I've quickly checked where these are common from and they all come from the Wikipedia extraction. So this issue is indeed in the right place. My assumption right now would be that the WikiExtractor drops certain formatting. Of course that's just an assumption.

Thanks for providing these examples, I could figure out what is going wrong here. Here are two source code examples from Wikipedia:

des Alpilles labellise environ {{formatnum:6000}} hectolitres
Bruce Toussaint est né le {{date de naissance-|17|octobre|1973}}

These involve Magic Words, which it seems the WikiExtractor has issues with. There is a bug filed for this, but there doesn't seem to be a solution we could use here: attardi/wikiextractor#189. This unfortunately means we can't do anything about this :(

Maybe we could preprocess the Wikipedia dump before passing it to wikiextractor ?

Edit: does not work as expected. Work continues.

this could work, I have not tested it.
Place to put it (also to be tested): before # Drop tables, in: def wiki2text(self, text):
text = re.sub(r'{{formatnum:\s?(?P[.,0-9]*)}}', '\g', text)
If this works, it could be permanently added. I have suggested the same solution for the 'As Of'-tags, also to be tested.

Maybe we could preprocess the Wikipedia dump before passing it to wikiextractor ?

Given how long it already takes to download, extract and run the WikiExtractor, I don't think any additional script is feasible. Additionally, I strongly think this should be fixed on the WikiExtractor side so others can benefit from it too.

Additionally, I do not see this as a major issue. While we of course want as little as possible in terms of error rate, there is a threshold we're comfortable with.

Place to put it (also to be tested): before # Drop tables, in: def wiki2text(self, text):
text = re.sub(r'{{formatnum:\s?(?P[.,0-9]*)}}', '\g', text)

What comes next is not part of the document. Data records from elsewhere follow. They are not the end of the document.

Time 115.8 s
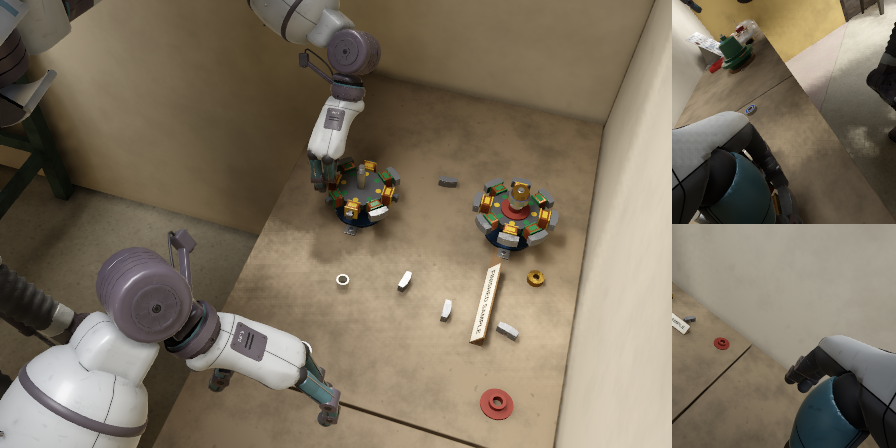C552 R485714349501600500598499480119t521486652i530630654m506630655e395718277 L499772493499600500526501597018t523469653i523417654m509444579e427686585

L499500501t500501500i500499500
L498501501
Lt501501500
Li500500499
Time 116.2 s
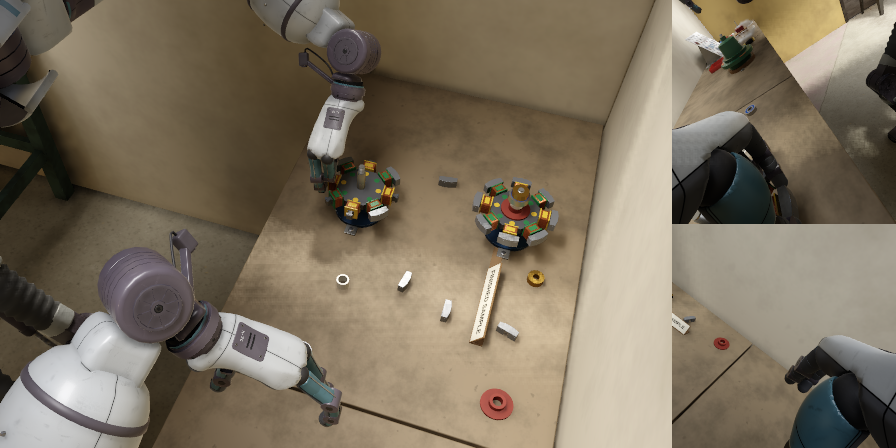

@HjalmarrSv thanks for this idea. I've only analyzed two of the reported sentences, and it seems it's not all about formatnum only. There is for example also {{date de naissance-|17|octobre|1973}}.

Let's keep the discussion in attardi/wikiextractor#189 though.

Edit: does not work as expected

Sorry about that!: I had to escape the < tags in This comment field!
looks like I forgot the variable name: ?P<num> and \g<num>
text = re.sub(r'{{formatnum:\s?(?P<num>[.,0-9]*)}}', '\g<num>', text)
It may be easier to just Clean the tags instead of using a variable.

Note that this solution is not [[TEMPLATE]] friendly. For templateexpansion to work this can be tested:
text = re.sub(r'{{formatnum:\s?(?P<num>[^}]*)}}', '\g<num>', text)

@HjalmarrSv : You can write code in github comments by putting it between batckticks :

```python
# your python code here
```

@MichaelKohler Is it in the scope of mozilla common voice to work on fixing upstream issues like this one ? Is someone from mozilla going to work on this ?

Let's not make a mess here. This is not per se about access to all reported sentences, let's keep that in an issue in the voice-web repo, if there isn't one already. I've changed the title back.

@MichaelKohler I definitely mistook this repo for voice-web, apologies. Thanks for the correction. 🤦‍♂ Agreed re: keeping here.

Is it in the scope of mozilla common voice to work on fixing upstream issues like this one ? Is someone from mozilla going to work on this ?

@lovasoa the scope of the wiki extractor work is in discussion with the Mozilla Common Voice team and on our roadmap for review / scoping in Q1 (outlook is FEB for initial discussions). We are looking to balance the needs of the Sentence Collector and the Wiki Extractor alongside voice.mozilla.org.